ECLI:NL:RBDHA:2025:9120
Rechtbank Den Haag
- Eerste aanleg - enkelvoudig
- Rechtspraak.nl
Afwijzing verzoek voorlopige voorziening in vreemdelingenzaak met betrekking tot verblijfsvergunning
In deze zaak heeft de voorzieningenrechter van de Rechtbank Den Haag op 15 mei 2025 uitspraak gedaan in een verzoek om een voorlopige voorziening in het kader van een bezwaar tegen een besluit van de minister van Asiel en Migratie. Het primaire besluit, genomen op 30 oktober 2024, weigerde verzoeker een reguliere verblijfsvergunning. Verzoeker heeft bezwaar gemaakt tegen dit besluit en verzocht om een voorlopige voorziening. De voorzieningenrechter heeft de zaak zonder zitting beoordeeld op basis van artikel 8:83, derde lid, van de Algemene wet bestuursrecht (Awb).

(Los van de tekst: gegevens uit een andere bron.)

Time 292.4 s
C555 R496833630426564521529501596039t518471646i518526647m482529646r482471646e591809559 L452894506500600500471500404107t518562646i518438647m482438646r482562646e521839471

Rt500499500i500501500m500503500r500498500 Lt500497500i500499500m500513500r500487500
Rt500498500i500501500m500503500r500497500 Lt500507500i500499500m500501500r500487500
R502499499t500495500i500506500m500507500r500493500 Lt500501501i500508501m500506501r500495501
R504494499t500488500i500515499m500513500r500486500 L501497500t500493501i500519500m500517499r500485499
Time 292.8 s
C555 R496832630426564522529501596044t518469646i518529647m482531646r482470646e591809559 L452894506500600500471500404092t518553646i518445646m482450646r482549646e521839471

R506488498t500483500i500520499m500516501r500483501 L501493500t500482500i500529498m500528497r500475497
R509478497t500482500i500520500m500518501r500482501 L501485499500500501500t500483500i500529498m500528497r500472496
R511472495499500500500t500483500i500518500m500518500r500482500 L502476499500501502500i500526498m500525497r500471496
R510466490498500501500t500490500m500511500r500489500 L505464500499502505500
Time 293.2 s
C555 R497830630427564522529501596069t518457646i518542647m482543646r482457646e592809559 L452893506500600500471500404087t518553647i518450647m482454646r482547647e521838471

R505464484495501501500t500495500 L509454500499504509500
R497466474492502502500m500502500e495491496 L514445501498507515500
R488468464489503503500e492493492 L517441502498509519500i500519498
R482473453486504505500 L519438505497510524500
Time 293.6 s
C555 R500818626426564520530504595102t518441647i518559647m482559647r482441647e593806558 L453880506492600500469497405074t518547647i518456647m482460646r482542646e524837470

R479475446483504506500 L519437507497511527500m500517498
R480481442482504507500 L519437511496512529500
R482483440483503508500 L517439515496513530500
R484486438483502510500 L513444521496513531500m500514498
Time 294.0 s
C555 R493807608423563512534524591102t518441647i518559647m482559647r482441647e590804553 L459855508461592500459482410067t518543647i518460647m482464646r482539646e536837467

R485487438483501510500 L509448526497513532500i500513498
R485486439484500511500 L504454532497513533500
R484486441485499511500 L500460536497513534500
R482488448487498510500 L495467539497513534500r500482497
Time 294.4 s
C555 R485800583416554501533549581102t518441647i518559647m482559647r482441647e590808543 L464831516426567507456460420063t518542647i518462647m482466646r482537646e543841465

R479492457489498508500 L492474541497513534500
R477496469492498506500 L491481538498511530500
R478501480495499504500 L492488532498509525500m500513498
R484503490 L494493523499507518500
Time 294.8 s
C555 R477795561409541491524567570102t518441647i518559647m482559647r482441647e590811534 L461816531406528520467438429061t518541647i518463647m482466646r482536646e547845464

De voorzieningenrechter heeft vastgesteld dat, hoewel verzoeker niet expliciet heeft aangegeven welke voorlopige voorziening hij vraagt, het verzoek moet worden opgevat als een verzoek om opschorting van de rechtsgevolgen van het primaire besluit, dat verzoeker verplicht terug te keren naar Turkije. De voorzieningenrechter heeft beoordeeld of aan de indieningsvereisten is voldaan en of er sprake is van onverwijlde spoed. Gezien de uitzonderlijke omstandigheden, waaronder een cluster van vergelijkbare zaken en het gebrek aan communicatie met verzoekers, heeft de voorzieningenrechter besloten om voorbij te gaan aan de indieningsvereisten.
Verzoeker heeft geen onderbouwing gegeven voor zijn beroep op het associatierecht tussen de EU en Turkije en heeft geen gebruik gemaakt van de gelegenheid om zijn gronden aan te vullen. Daarom heeft de voorzieningenrechter het verzoek om een voorlopige voorziening als kennelijk ongegrond afgewezen en het bezwaar tegen het primaire besluit ongegrond verklaard. Er is geen aanleiding voor een proceskostenveroordeling. De uitspraak is openbaar gemaakt en er staat geen rechtsmiddel open tegen deze beslissing.